Di jalan ini kamu berdiri mematung setelah kekasihmu memutuskan pergi meninggalkanmu sendiri menghadapi hidup. Dan tak ada yang lebih rapuh saat itu selain hatimu yang basah di guyur hujan yang jatuh.
Engkau menangis seketika, payung hitam yang kau genggam pun tergeletak jatuh di saksikan lampu jalan dan genangan air yang kau injak. Kamu tak mampu berbuat banyak dan kepasrahan bagai kilat tanpa gelegar.
Perempuan bagi kamu yang baru tahu rasa rindu begitu sakitnya ketika harus di tinggal pergi tanpa alasan, meski bibir telah kuncup di hisap, di cumbu rayu. Toh apalah artinya sesal cinta di badan bila bunga yang mekar di rangkai tanpa tali ikatan.
Lalu setelah kejadian itu kamu menyenangi kesendirian, mengunci pagar rumah hatimu yang hancur berantakan. Rambutmu jarang di sisir, tatap matamu kosong dan lebih sering berair. Tubuhmu lunglai tak enak tidur, tak enak minum, tak enak makan.
Engkau mencoba tabah, mencoba pasrah berharap ada keajaiban ia datang kembali agar dirimu kembali pulih dari kepedihan dan sakit hatimu dapat terobati.
Namun sekiranya hatinya tak bergeming dan ingatanmu terus melekat kepadanya, kepada laki-laki yang melumpuhkanmu dan menitipkan bulan ke dalam perutmu.

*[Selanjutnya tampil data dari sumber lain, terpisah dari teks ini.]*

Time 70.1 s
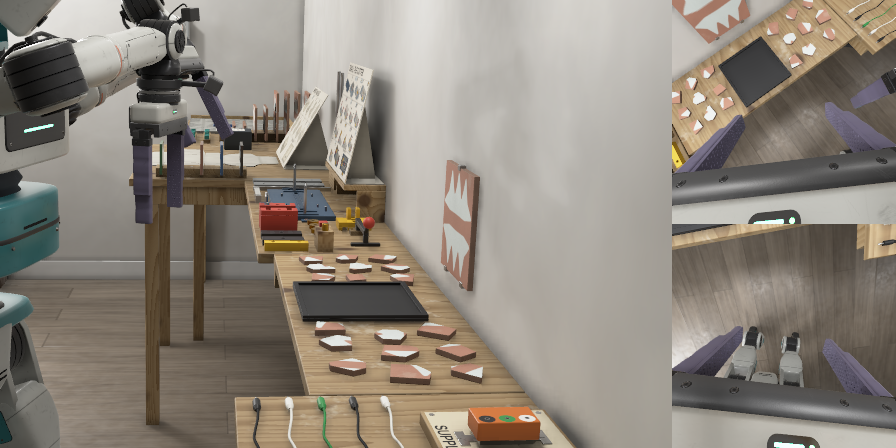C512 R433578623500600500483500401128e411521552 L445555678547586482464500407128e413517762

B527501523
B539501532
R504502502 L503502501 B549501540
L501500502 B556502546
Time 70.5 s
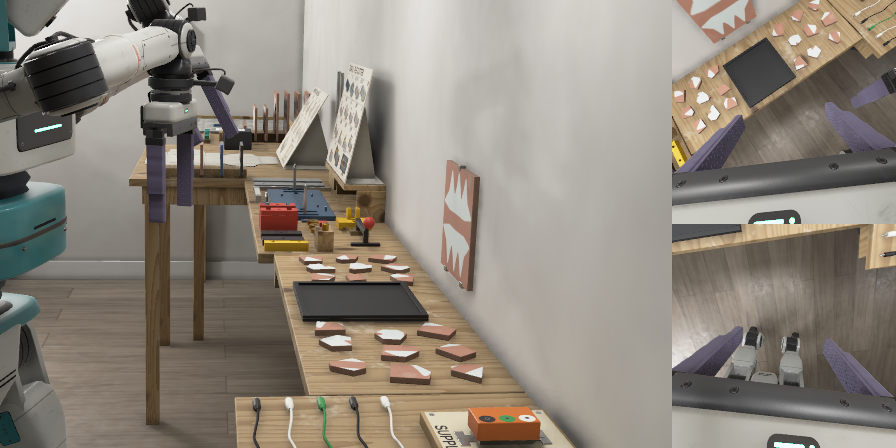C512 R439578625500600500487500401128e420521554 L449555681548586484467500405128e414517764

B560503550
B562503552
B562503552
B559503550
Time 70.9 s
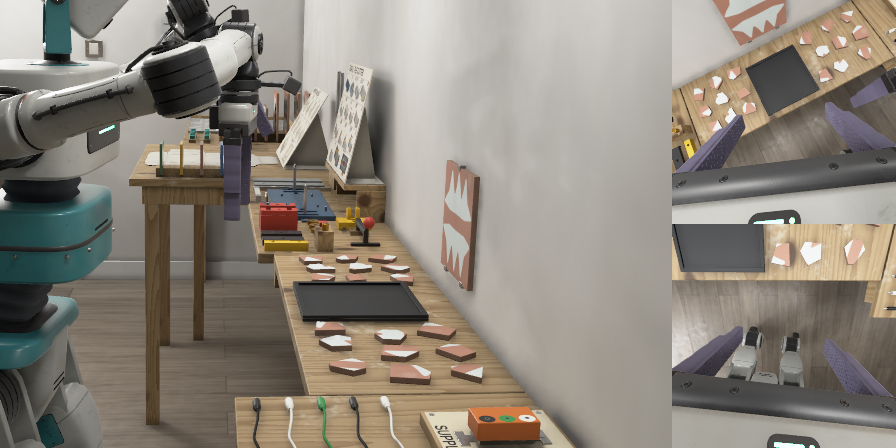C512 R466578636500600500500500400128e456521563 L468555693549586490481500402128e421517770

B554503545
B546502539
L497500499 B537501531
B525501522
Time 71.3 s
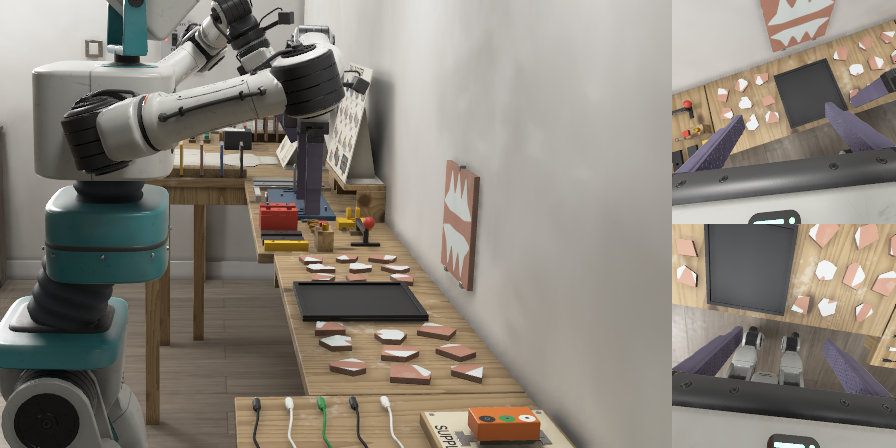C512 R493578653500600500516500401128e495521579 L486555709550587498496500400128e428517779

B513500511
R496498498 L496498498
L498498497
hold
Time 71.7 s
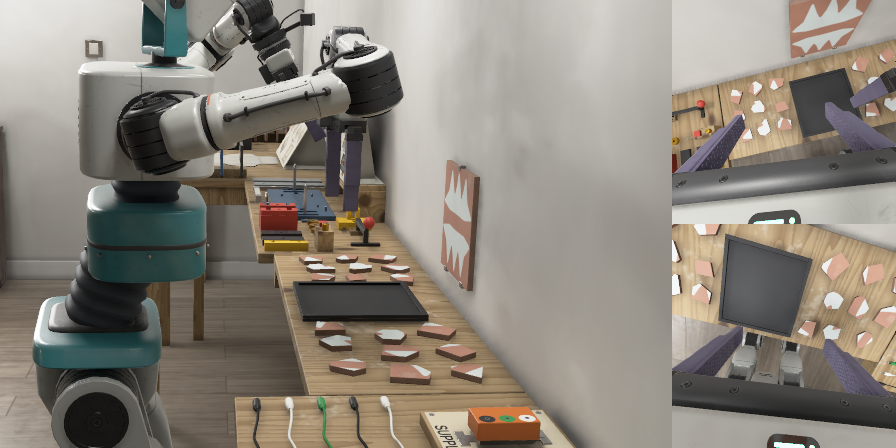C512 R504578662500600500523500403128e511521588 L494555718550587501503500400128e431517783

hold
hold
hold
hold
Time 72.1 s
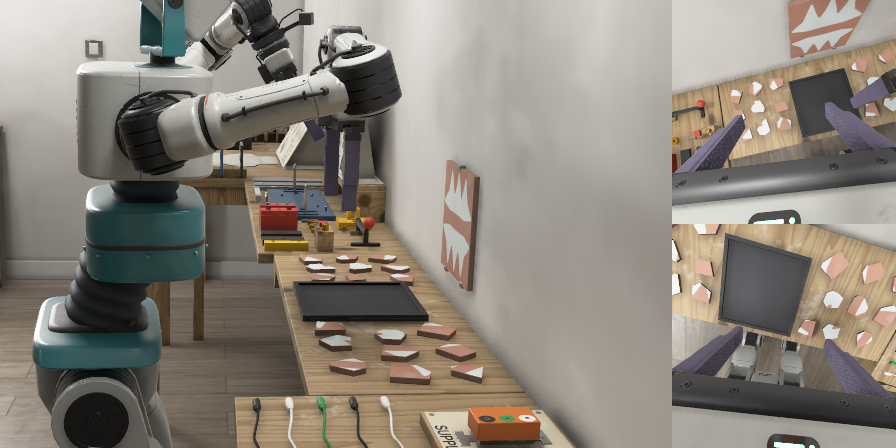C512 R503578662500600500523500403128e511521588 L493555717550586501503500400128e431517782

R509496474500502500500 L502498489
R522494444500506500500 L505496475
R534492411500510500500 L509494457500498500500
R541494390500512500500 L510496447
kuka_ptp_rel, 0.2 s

Hingga kedua orang tuamu menanyakan kenapa dirimu selalu termenung, kenapa akhir-akhir ini kamu sering mengeluh mual dan pusing. Apa yang sedang kamu pikirkan wahai anakku, apakah kamu sedang sakit, apakah kamu masuk angin.
Entah apa yang mesti kamu jawab, kamu bingung, kamu takut, kamu belum lulus sekolah, kamu sadar ini salah dan tak tahu harus bagaimana memilah-milah hingga akhirnya kamu tak tahan juga, kamu berlari sejauh mungkin dari rumah dan tak pernah ingin kembali.
Payung hitam yang terakhir menemanimu saat hujan itu menggantung lesu di dinding kamar, orang-orang datang ke rumahmu begitu juga keluarga besarmu mereka tengah menghibur ayah dan ibumu yang menangis pilu.